2011-03-30 8:12 ` Tetsuo Handa
@ 2011-03-30 9:50 ` Peter Zijlstra
2011-03-30 12:17 ` Tetsuo Handa
0 siblings, 1 reply; 13+ messages in thread
From: Peter Zijlstra @ 2011-03-30 9:50 UTC (permalink / raw)
To: Tetsuo Handa; +Cc: rostedt, mingo, linux-kernel
On Wed, 2011-03-30 at 17:12 +0900, Tetsuo Handa wrote:
> Peter Zijlstra wrote:
> > On Tue, 2011-03-29 at 15:39 +0200, Peter Zijlstra wrote:
> > >
> > > That said, there are some out-standing issues with rw_locks and lockdep,
> > > Gautham and I worked on that for a while but we never persevered and
> > > finished it..
> > >
> > > http://lkml.org/lkml/2009/5/11/203
> >
> > I just did a quick rebase onto tip/master (compile tested only):
> >
> > http://programming.kicks-ass.net/sekrit/patches-lockdep.tar.bz2
> >
> > That series needs testing and a few patches to extend the
> > lib/locking-selftest* bits to cover the new functionality.
>
> Thanks, but I didn't apply above tarball to 2.6.38.2 because lockdep selftests
> failed.
I probably messed up the last patch, its basically a complete rewrite
because lockdep changed significantly between when that series was
written and now.
> > In order to hit your inversion you need to do something like:
> >
> > cat /proc/locktest1 & cat /proc/locktest2
> >
> > if you do them serialized you'll never hit that inversion.
>
> Yes, I know. But I think that lockdep should report the possibility of hitting
> that inversion even if I do them serialized.
True, my bad.
> So, this is not a bug but intended coding. Then, we want a comment here why
> lockdep annotation is missing.
Nah, ideally we'd fix it by making the VDSO code use another primitive.

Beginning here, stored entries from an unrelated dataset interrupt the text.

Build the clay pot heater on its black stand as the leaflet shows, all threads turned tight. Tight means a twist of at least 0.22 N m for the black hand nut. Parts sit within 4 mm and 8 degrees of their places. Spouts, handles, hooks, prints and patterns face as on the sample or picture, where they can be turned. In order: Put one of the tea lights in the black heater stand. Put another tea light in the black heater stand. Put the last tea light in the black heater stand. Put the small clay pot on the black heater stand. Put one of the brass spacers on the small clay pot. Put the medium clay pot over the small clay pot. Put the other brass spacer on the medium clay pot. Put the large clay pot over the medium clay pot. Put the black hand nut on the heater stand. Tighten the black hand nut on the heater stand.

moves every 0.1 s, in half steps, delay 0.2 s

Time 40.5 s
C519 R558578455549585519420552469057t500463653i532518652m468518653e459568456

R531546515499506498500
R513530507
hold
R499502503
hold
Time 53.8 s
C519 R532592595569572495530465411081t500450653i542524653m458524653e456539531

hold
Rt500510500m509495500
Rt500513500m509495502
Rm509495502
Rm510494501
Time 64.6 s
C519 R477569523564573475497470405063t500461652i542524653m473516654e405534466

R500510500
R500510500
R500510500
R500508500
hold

> > --- a/include/linux/seqlock.h
> > +++ b/include/linux/seqlock.h
> > @@ -94,6 +94,7 @@ static __always_inline unsigned read_seqbegin(const seqlock_t *sl)
> > cpu_relax();
> > goto repeat;
> > }
> > + rwlock_acquire_read(&sl->lock->dep_map, 0, 0, _RET_IP_);
> >
> > return ret;
> > }
> > @@ -107,6 +108,8 @@ static __always_inline int read_seqretry(const seqlock_t *sl, unsigned start)
> > {
> > smp_rmb();
> >
> > + rwlock_release(&sl->lock->dep_map, 1, _RET_IP_);
> > +
> > return unlikely(sl->sequence != start);
> > }
>
> Excuse me, but the lock embedded into seqlock_t is spinlock rather than rwlock.
> I assume you meant spin_acquire()/spin_release() rather than
> rwlock_acquire_read()/rwlock_release().

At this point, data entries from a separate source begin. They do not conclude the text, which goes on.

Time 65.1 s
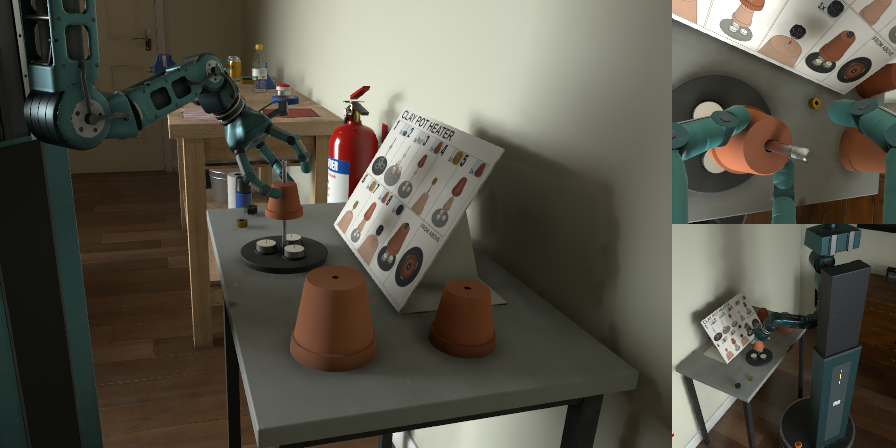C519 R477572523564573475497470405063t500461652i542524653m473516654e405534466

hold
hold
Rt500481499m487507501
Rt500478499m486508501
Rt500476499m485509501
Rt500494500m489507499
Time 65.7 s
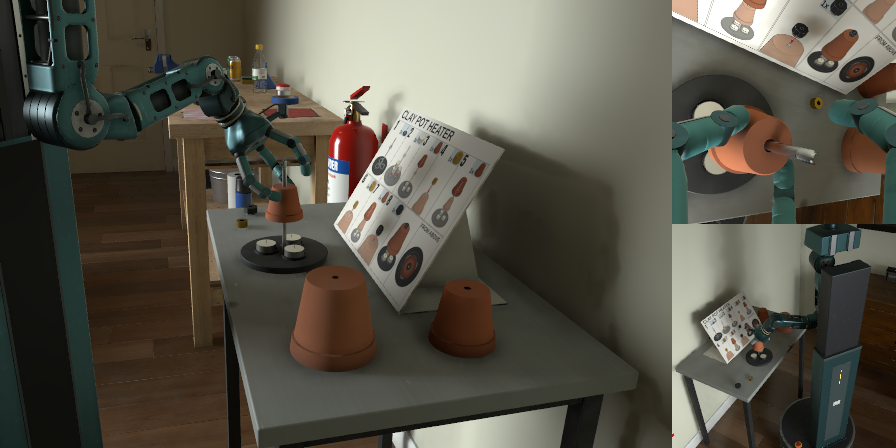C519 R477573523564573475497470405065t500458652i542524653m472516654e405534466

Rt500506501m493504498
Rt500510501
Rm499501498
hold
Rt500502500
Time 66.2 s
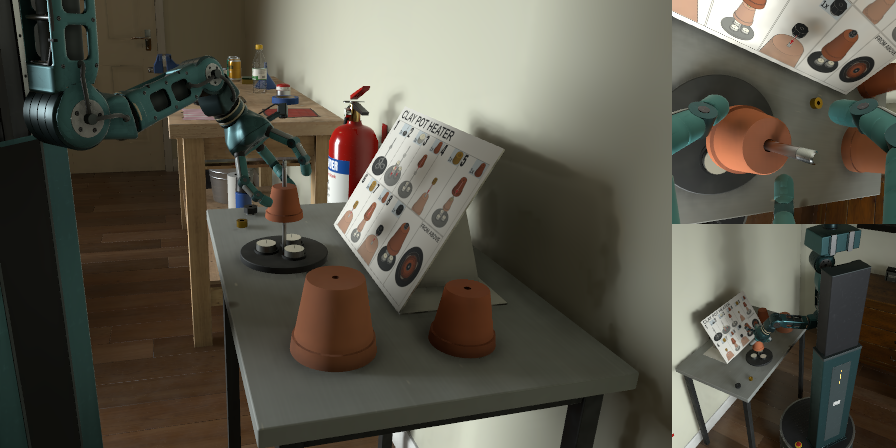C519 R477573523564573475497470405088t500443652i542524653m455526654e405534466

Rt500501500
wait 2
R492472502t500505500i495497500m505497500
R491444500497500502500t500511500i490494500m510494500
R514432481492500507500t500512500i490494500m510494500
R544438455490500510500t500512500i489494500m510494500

No, I meant what I wrote ;-) it doesn't matter to lockdep that its a
spinlock (lockdep doesn't even know that) and in fact rwlock_acquire
(the write version) is identical to spin_acquire() both acquire the lock
in the exclusive state.
The read side of seqlocks is a recursive read lock, hence
rwlock_acquire_read()
> Also, I assume you meant to call
> spin_acquire() before entering the spin state (as with
>
> static inline void __raw_spin_lock(raw_spinlock_t *lock)
> {
> preempt_disable();
> spin_acquire(&lock->dep_map, 0, 0, _RET_IP_);
> LOCK_CONTENDED(lock, do_raw_spin_trylock, do_raw_spin_lock);
> }
>
> . Otherwise, lockdep cannot report it when hit this bug upon the first call to
> this function).
Huh no, of course not, a seqlock read side cannot contend in the classic
sense.
^ permalink raw reply [flat|nested] 13+ messages in thread
* Re: [RFC] seqlock,lockdep: Add lock primitives to read_seqbegin().
2011-03-30 9:50 ` Peter Zijlstra
@ 2011-03-30 12:17 ` Tetsuo Handa
2011-03-31 13:59 ` Peter Zijlstra
0 siblings, 1 reply; 13+ messages in thread
From: Tetsuo Handa @ 2011-03-30 12:17 UTC (permalink / raw)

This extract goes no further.